The first time that I dealt with Chris McCandless was the last summer, watching the Sean Penn's movie. Surely I could not know that one year later I would talk with an opposite disposition towards his controversial personality.
In fact in the first time I reacted with many of the critic thoughts of who is not a fan of the epic mission of this adventurous guy: he is totally immature, uselessly radical, pretentiously naive and arrogant.
And I think it now too, but without the harshness of before. Krakauer has given me a more in-depth analysis of the boy and his journey (really well-executed) and I've used the occasion to deepen my reception of him.
I feel very sorry for his death, but knowing that he died satisfied of his life and experience despite the bitter lesson given by the same beloved nature set my mind at rest. Sometimes I tend to be very hypercritical, but something stops me when I know that this or that person died happy of what he lived and done. What I could say in this case? I'm convinced that everybody is trying to realize himself in this brief life and if McCandless succeeded, I won't say to him a word.

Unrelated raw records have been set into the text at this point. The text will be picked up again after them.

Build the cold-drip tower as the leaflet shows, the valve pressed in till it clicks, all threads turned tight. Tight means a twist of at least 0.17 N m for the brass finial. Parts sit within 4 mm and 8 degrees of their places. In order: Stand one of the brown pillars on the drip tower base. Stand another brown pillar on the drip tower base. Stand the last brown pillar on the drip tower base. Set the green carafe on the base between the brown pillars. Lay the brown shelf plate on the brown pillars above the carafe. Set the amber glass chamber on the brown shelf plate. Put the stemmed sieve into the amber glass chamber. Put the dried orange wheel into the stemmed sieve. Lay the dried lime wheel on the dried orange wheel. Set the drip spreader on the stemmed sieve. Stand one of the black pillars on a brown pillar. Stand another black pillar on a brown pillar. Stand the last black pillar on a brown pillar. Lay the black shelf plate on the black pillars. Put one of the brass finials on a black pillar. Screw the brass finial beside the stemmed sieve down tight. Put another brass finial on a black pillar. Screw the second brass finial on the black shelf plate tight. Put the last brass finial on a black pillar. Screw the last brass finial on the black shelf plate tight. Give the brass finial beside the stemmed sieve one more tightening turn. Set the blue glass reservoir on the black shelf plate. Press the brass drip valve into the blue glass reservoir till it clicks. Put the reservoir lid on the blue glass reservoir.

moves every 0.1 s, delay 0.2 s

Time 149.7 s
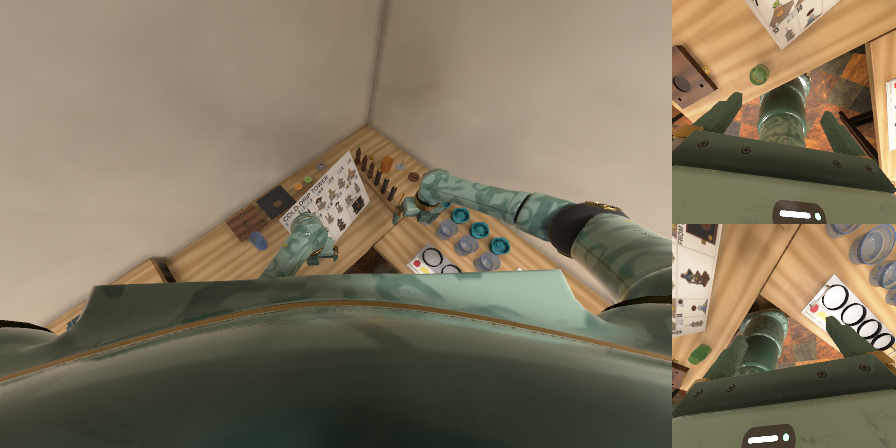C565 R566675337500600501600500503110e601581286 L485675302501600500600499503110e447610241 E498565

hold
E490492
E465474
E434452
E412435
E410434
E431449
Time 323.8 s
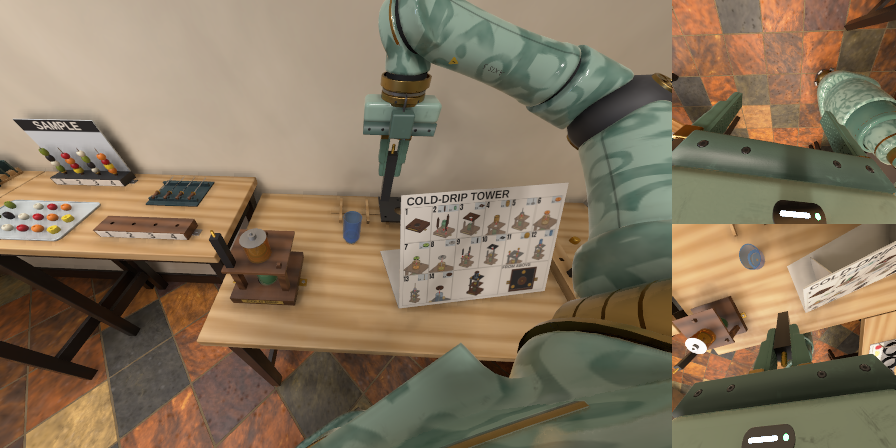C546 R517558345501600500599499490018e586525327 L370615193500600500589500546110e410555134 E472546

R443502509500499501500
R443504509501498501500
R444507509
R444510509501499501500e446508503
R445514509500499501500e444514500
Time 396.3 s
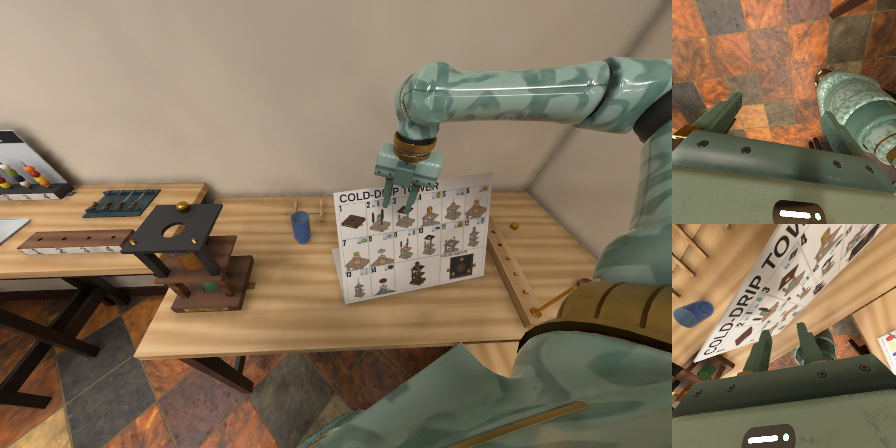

Because living is hard and I can't blame someone who has tried for real to follow those beautiful ambitions that every young person has inside him.
It's like those men who want to become an astronaut or the new Indiana Jones and then end up in a office. Good for them if they will talk to me of reality, making ends meet and so on, and they are right. Life technically allows a large part of the dreams of everyone, but the necessary steps to achieve them can be very hard and we should consider that at least a 50 % is not even ready to make an effort, perservere for his personal "something more than a ordinary life". Life is intimidating, big decisions are intimidating. So the dreamer part of everybody usually will be relegated in the angles of a free evening destined to reveries, while "real life" has already defined us.
McCandless was a young boy with fresh ideals and ambitions and he was sufficiently determined to not be in that 50 %. Surely a journey through "the wild" was not demanding so many sacrifices like the ones he did, but he was not looking simply for the wild, he was trying to live a much more idealistic relationship with nature, he wanted to feel maybe those romantics experiences of his literary models: Thoreau, Tolstoj's characters, and so on. So, yes, he has not accepted nothing that could ease his epic mission, not even a device with which he could have called for help in case of a really alarming situation. Naive, immature, but also typically young.
He was the classic "young boy" against the corrupted society: he aspired to a radical living style in which society was cut off and he and her beloved nature were a only thing, he was seeing only the black and the white of a person with excessive criticism, an effective example, he truly believed that he should always say the truth, without compromises. He trully believed that he could live without compromises.
Totally irrational, but..bold. He intended to do his epic mission and he really did it right to the end, he has been..tremendously coherent with himself, at cost of not hearing the good sense of others that were trying to redimensioning his project and saving his life.
And in fact he died wretchedly of hunger in his beloved and wild Alaska, but...as I said..he died with an untouchable happiness.
At least he has tried really to follow the child in us who dream big things for our promising life, he has paid with his life when it wasn't absolutely necessary, but now that all is done we can't turn back, knowing that regret didn't bury him is a big consolation.